How are you separating indexes? Which field you are using?
can you share how the raw data looks like?
filebeat.inputs:
# Each - is an input. Most options can be set at the input level, so
# you can use different inputs for various configurations.
# Below are the input specific configurations.
- type: log
# Change to true to enable this input configuration.
enabled: true
input_type: log
fields:
tags: ["obapp-dotnet"]
# Paths that should be crawled and fetched. Glob based paths.
paths:
- 'C:\Program Files (x86)\ESQ SST\Logs\OBWebAPI\log.txt'
- 'C:\Program Files (x86)\ESQ SST\Logs\OBWebAPI\exceptionlog.txt'
- 'C:\Program Files (x86)\ESQ SST\Logs\IMSService\log.txt'
- 'C:\Program Files (x86)\ESQ SST\Logs\IMSService\exceptionlog.txt'
- type: log
enabled: true
input_type: log
fields:
tags: ["obapp-java"]
# Paths that should be crawled and fetched. Glob based paths.
paths:
- 'C:\Program Files (x86)\ESQ SST\DispatcherApp\logs\*.log'
- 'C:\Program Files (x86)\ESQ SST\RBACService\logs\*.log'
- 'C:\Program Files (x86)\ESQ SST\OBAPI\logs\*.log'
this is block of filebeat.yml.
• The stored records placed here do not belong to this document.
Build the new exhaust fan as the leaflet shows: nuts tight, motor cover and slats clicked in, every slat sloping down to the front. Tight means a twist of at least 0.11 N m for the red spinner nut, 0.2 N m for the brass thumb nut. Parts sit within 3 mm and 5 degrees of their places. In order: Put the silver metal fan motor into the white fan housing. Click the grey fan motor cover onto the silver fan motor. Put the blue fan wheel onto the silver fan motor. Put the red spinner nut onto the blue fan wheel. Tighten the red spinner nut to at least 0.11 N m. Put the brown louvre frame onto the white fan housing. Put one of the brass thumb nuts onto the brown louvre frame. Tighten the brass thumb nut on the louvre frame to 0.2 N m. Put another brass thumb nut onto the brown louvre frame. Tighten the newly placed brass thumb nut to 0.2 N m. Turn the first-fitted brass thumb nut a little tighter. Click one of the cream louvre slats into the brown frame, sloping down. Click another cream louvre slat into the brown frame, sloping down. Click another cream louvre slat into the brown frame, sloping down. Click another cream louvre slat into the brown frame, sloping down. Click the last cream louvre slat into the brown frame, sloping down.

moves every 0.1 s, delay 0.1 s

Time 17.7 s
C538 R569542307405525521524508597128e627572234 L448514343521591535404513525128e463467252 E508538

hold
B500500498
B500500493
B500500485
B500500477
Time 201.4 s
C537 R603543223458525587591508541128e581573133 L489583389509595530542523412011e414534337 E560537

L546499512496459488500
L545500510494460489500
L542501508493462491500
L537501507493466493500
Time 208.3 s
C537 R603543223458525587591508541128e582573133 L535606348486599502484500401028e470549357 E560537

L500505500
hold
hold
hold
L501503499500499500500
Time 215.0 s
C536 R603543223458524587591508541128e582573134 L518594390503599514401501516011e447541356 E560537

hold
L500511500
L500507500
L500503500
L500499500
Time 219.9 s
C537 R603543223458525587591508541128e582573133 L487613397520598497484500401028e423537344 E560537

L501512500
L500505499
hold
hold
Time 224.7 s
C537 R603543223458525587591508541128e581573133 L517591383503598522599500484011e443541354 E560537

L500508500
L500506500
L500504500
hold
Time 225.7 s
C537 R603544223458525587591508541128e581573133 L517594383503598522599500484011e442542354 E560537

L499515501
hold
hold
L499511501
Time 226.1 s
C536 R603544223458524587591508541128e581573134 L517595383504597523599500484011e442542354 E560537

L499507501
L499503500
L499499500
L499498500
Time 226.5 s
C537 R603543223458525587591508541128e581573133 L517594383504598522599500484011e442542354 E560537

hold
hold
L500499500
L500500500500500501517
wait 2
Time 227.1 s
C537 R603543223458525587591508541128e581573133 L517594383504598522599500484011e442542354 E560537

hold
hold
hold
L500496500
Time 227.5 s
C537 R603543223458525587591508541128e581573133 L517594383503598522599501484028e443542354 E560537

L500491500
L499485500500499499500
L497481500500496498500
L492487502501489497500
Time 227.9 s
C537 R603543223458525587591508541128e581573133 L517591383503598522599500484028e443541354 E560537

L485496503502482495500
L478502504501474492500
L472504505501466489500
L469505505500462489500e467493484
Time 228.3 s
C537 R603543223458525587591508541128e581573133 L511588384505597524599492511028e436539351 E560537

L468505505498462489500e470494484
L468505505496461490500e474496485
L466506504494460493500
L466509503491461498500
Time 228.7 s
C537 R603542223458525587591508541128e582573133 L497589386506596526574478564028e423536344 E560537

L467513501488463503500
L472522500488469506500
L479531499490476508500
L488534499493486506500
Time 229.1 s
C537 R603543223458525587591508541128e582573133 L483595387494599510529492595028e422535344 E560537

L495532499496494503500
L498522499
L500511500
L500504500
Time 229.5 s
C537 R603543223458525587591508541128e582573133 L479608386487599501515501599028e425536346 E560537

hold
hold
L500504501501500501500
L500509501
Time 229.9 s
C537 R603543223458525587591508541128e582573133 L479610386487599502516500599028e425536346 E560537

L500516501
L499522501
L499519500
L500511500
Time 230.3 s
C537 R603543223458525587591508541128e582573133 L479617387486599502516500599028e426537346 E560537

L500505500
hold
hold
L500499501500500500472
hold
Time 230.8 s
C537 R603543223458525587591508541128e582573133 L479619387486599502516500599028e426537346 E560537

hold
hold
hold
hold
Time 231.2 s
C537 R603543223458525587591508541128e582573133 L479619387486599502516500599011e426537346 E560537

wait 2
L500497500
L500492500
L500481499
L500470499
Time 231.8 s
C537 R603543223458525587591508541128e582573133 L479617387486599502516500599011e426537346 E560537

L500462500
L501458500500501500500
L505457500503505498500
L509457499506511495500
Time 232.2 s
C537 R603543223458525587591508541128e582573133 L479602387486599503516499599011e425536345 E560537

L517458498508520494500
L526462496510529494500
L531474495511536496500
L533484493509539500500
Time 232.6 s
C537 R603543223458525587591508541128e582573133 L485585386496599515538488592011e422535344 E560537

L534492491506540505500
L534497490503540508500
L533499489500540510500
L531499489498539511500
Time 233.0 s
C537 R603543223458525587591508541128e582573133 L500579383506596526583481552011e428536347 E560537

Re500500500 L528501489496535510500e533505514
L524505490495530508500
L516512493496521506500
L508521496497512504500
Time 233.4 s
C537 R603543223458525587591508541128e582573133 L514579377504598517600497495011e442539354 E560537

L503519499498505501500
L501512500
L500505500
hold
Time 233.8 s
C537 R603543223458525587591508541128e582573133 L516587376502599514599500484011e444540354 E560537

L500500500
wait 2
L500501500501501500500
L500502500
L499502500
The two tags get created as seperate indexes.
filter {
if[fields][log_type] =="obapp-java" {
grok {
#breaks if first match good, hence false to consider second match too.
break_on_match => false
match => {
"message" => [\A%{TIMESTAMP_ISO8601:timestamp}%{SPACE}%{GREEDYDATA}%{SPACE}%{LOGLEVEL:logLevel}%{SPACE}%{GREEDYDATA}%{SPACE}%{JAVACLASS:javaClass}
]
}
}
filter {
grok {
match => ["path","%{GREEDYDATA}/%{GREEDYDATA:filename}\.log"]
}
}
}
else if [fields][log_type] == "obapp-dotnet" {
grok {
break_on_match => false
match => ["path","%{GREEDYDATA}/%{GREEDYDATA:filename}\.log"]
if [path] = "dispatcher.log" {
grok{
match => {
"message" => [ ]
}
}
else {
match => {
"message" => [\A%{TIMESTAMP_ISO8601:timestamp}%{SPACE}%{GREEDYDATA}%{SPACE}%{LOGLEVEL:logLevel}%{SPACE}%{GREEDYDATA}%{SPACE}%{JAVACLASS:javaClass}
]
}
}
}
}
}
}
````onapp-dotnet````
'C:\Program Files (x86)\ESQ SST\Logs\OBWebAPI\log.txt
27/01/2020 00:04:56 (null) INFO 10 OB.WebAPI.Business.Logic.OBWebAPIManager..ctor Entry Time - 27-01-2020 00:04:56.172
'C:\Program Files (x86)\ESQ SST\Logs\OBWebAPI\exceptionlog.txt' - \A%{TIMESTAMP_ISO8601:timestamp}%{SPACE}%{GREEDYDATA}%{SPACE}%{LOGLEVEL:logLevel}%{SPACE}%{GREEDYDATA}%{SPACE}%{JAVACLASS:javaClass}
2020-01-02 15:19:40,710: (null) ERROR: (ESQ.CrossCutting.Instrumentation.ExceptionLoggingAspectAttribute.OnException(),Ln 0): OB.WebAPI.OBWebAPI.OB.WebAPI.Contracts.v1.IMS.GetIncidentArray failed. Message:Value cannot be null.
````onapp-java````
'C:\Program Files (x86)\ESQ SST\DispatcherApp\logs\dispatcher.log
2020-01-27 03:11:21,038 [DispatcherScheduler_Worker-2] INFO o.a.c.h.HttpMethodDirector - Retrying request
'C:\Program Files (x86)\ESQ SST\RBACService\logs\rbac.log
2020-01-27 00:21:23,337 INFO [qtp2141445292-70219] org.eclipse.jetty.server.session - Session node0mppnjr4chzg1eps3zohnru4217853 already being invalidated
C:\Program Files (x86)\ESQ SST\OBAPI\logs\*.log
20191203 04:50:54.671 [main] INFO o.s.b.f.x.XmlBeanDefinitionReader - Loading XML bean definitions from class path resource [config/obapi-custom-data-config.xml]
Under first index are two file paths mentioned with a sample of log type stored in them. So with index onapp-dotnet, file path is "c:....log.txt' and the format of log in it is in next line.